Dominique Davis has spent the last eight months in the D.C. Jail—the site of a large coronavirus outbreak in the spring—despite not being charged with a crime.
Davis was arrested in February on assault charges, but the U.S. Attorney’s Office dropped the case. But because Davis had been on parole when he was arrested, the U.S. Parole Commission still issued a warrant for his arrest. Now, according to a lawsuit filed by the Public Defender Service in October, Davis is languishing in a legal limbo, reported dcist/WAMU. Because the pandemic has halted normal hearings, he is still waiting for the day when the commission will decide whether it will revoke his parole.
A spokesperson for the Parole Commission says the agency cannot comment on matters related to pending litigation, and added that in addition to criminal charges, someone on parole may remain in jail because they have a history of failing to report for supervision. But attorneys with the Public Defender Service say Davis’s situation is far too common during the pandemic.

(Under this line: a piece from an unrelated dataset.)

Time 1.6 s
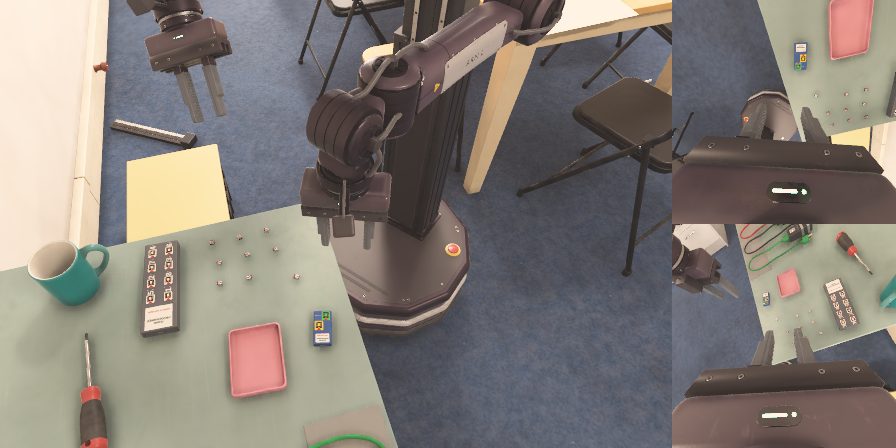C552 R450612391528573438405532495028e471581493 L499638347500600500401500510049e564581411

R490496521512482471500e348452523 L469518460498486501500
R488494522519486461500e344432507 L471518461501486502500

As of September, public defenders say they were representing 45 people who are in similar situations. They say these clients remain in jail even though their charges have been dismissed, they have been determined eligible for release by a judge, or they have been “no-papered,” which means prosecutors didn’t charge them with the crime they were arrested for.

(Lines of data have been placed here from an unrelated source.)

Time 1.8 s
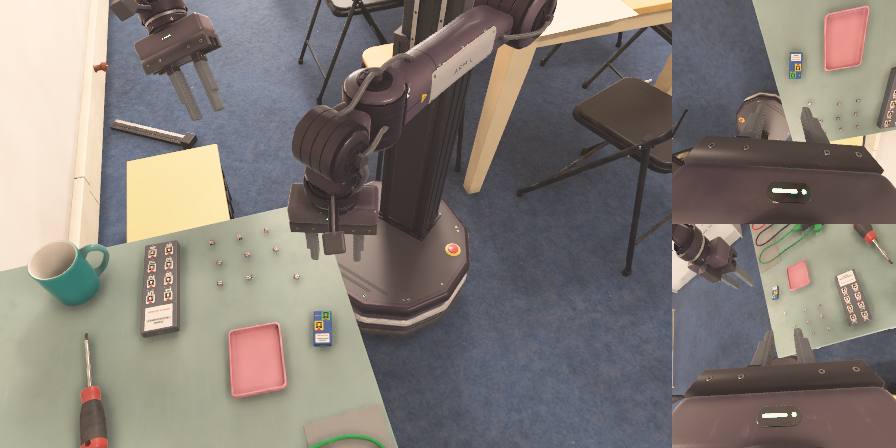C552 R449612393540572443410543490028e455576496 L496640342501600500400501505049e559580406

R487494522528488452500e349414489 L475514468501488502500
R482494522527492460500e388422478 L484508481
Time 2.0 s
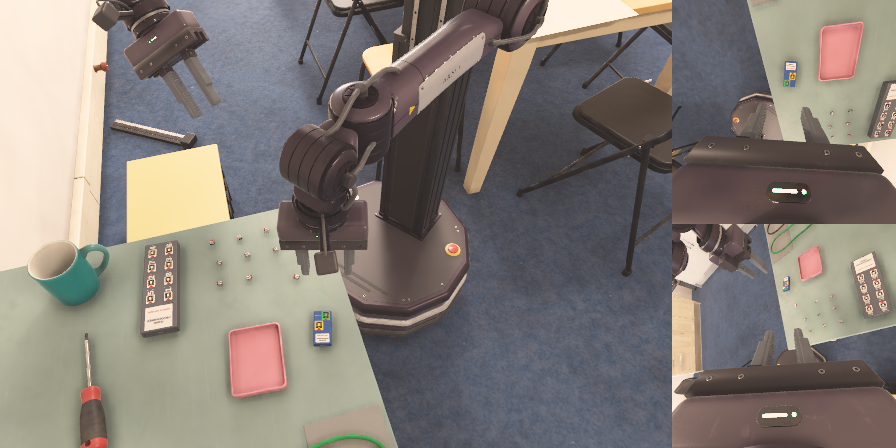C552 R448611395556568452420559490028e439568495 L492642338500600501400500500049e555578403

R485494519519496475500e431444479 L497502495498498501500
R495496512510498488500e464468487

Before the pandemic, parole violations were a significant driver of incarceration in D.C, representing more than 14% of men and 8% of women in D.C.’s jails in April. Since March, though, the number of people held for violations has fallen by half. The U.S. Parole Commission says this is because it has been more carefully weighing the risks associated with jail time during the pandemic.

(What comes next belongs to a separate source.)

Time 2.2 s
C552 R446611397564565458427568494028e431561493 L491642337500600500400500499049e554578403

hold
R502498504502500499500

But defense attorneys say the reduction isn’t nearly enough. They say some of their clients are still being jailed over relatively minor parole violations, which the Parole Commission previously said it would limit. Further, they say the pandemic has brought legal delays that are keeping dozens of people in jail even after the charges brought against them have been dismissed, or a judge recommended they be released.
“Because of the pandemic, this group of people has been stuck at the DC jail, with no opportunity to challenge their imprisonment,” writes Rashida Edmondson, Acting Chief of the Parole Division of the Public Defender Service for the District of Columbia, in an email to DCist/WAMU. “There is no bail or bond that they can pay, and the [U.S. Parole] Commission’s refusal to release them effectively overrides the Court’s decision to either dispose of the case altogether, or to release the person while awaiting resolution.”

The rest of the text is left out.